The current Prime Minister’s speech was no different in this manner as he used ever chance to promote and campaign for his party. The speech laid emphasis on two mega narratives: economic growth and the problem of corruption. The recent report of the Economic Survey of the government has revealed already how there has been a decline in the growth rate of the county.
The PM asserted how under his leadership the honesty in common people was receiving its incentive and how they were so intolerant of corruption in public office. He thanked the people for their support of demonetization as it enabled the nation to deal with the disease of corruption and black money. But these claims stand little legitimacy when we look at the fact that the PM showed little concern about his own party’s corruption (the Vyapam in Madhya Pradesh being an example) and the question of who financed the purchasing of Congress MLA’s recently in Gujarat.
With little attention or scrutiny being allowed on his own part members in the light of crystal clear cases of corruption and dishonesty, it becomes impossible to believe the leader of the nation when he pleads against corruption or nepotism. What also should have been a cause of disappointment for the awakened citizen was the way in which the leader of the nation so conveniently ignored the immediate need of the hour. The need in India for communal harmony and peace. The security and fearless existence of the Muslim Community in the light of the recent atrocities against them is perhaps crucial to the constructive growth of the nation as a whole and not just to minorities as a group in isolation.

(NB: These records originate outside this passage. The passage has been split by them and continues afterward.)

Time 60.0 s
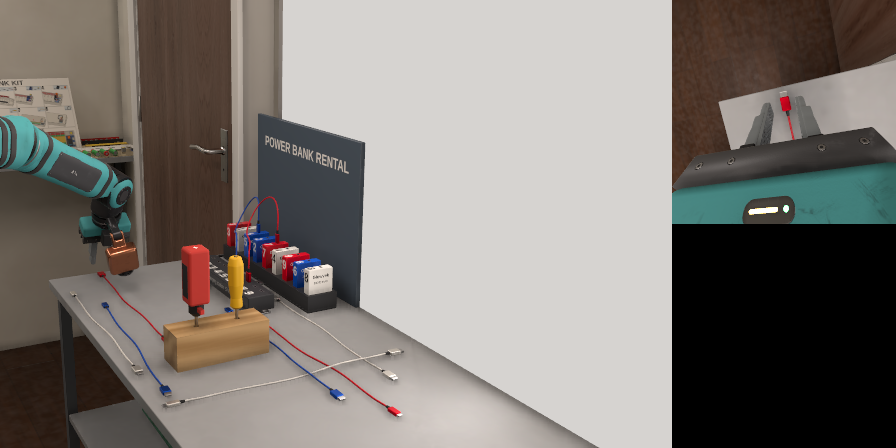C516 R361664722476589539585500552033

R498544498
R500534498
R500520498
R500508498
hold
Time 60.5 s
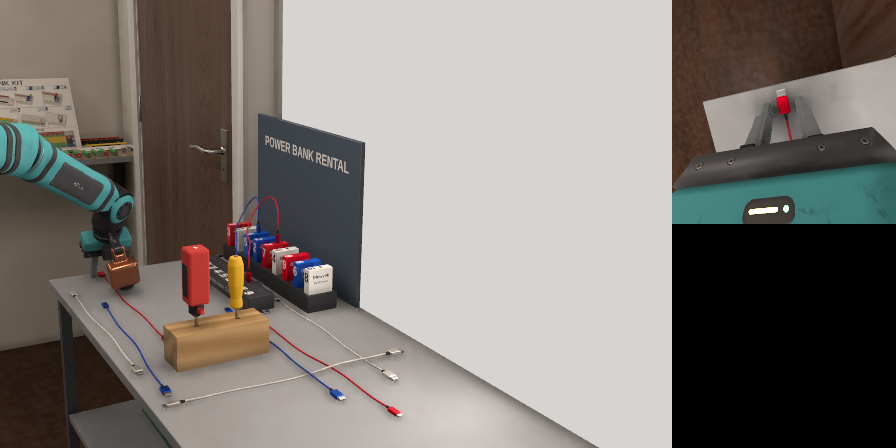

In a context of the large scale violence and communal intolerance in the recent months it is ironic that the leader of the nation-state fails to even realistically express his concern and willingness to alter things.

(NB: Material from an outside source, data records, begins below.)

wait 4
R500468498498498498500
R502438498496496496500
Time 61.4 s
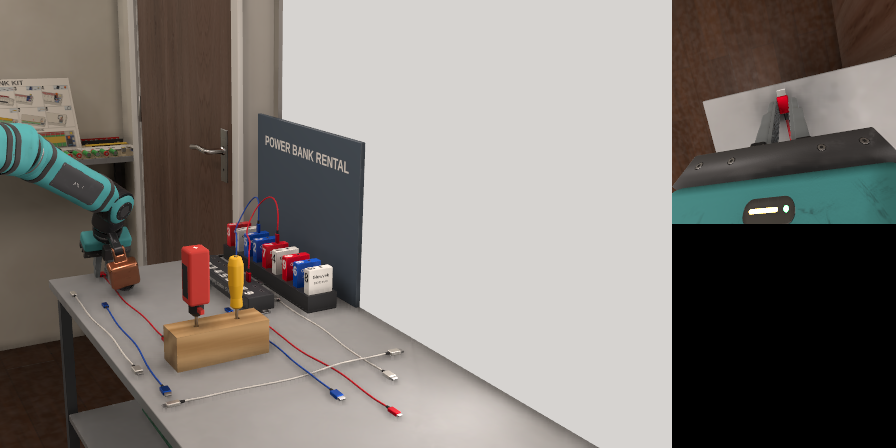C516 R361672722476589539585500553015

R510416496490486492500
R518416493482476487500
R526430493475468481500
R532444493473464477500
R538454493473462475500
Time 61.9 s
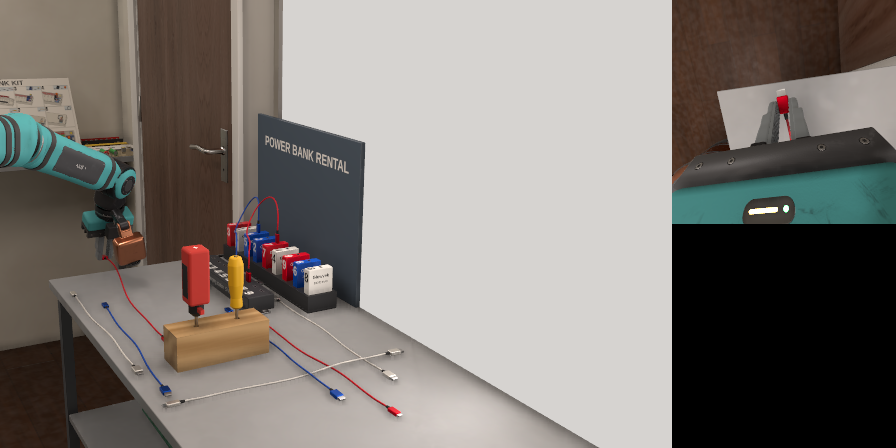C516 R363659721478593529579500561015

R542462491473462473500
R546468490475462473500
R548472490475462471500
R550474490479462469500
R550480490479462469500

When the outgoing President spoke of it in his humble speech there was enough resistance and ridicule, this reflects how we are so closed to any conducive discussion on the matter.

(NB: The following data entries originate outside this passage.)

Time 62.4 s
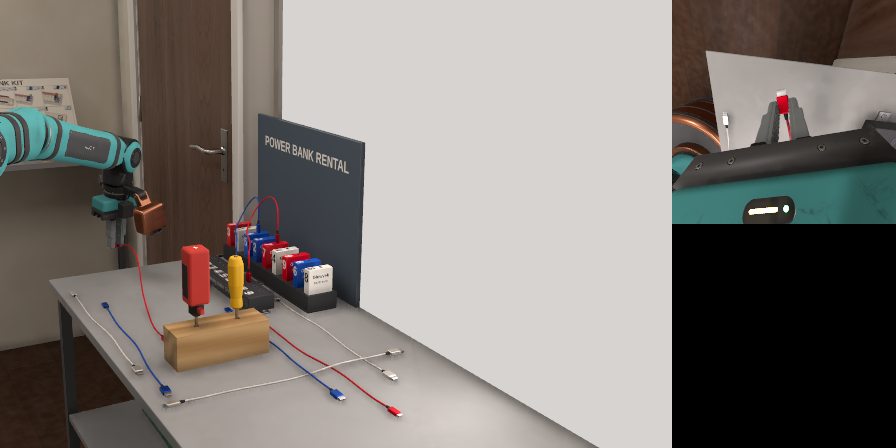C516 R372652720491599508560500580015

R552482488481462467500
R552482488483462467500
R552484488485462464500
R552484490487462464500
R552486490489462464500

It is a paradox that in his crisp and embellished speech the PM devoted a meagre minute to this issue. It is disheartening. The condition of the minorities and its impact on the larger secular ethos that India as a nation stands on will be immense and therefore not a matter that we as a collective can afford to take lightly. We are indeed passing through transitional and turbulent times when our condition is not just fragile and vulnerable but also susceptible to unprecedented decline. Lost in political rhetoric and mega theatrical leadership, are we missing out on issues that are critical to India’s future?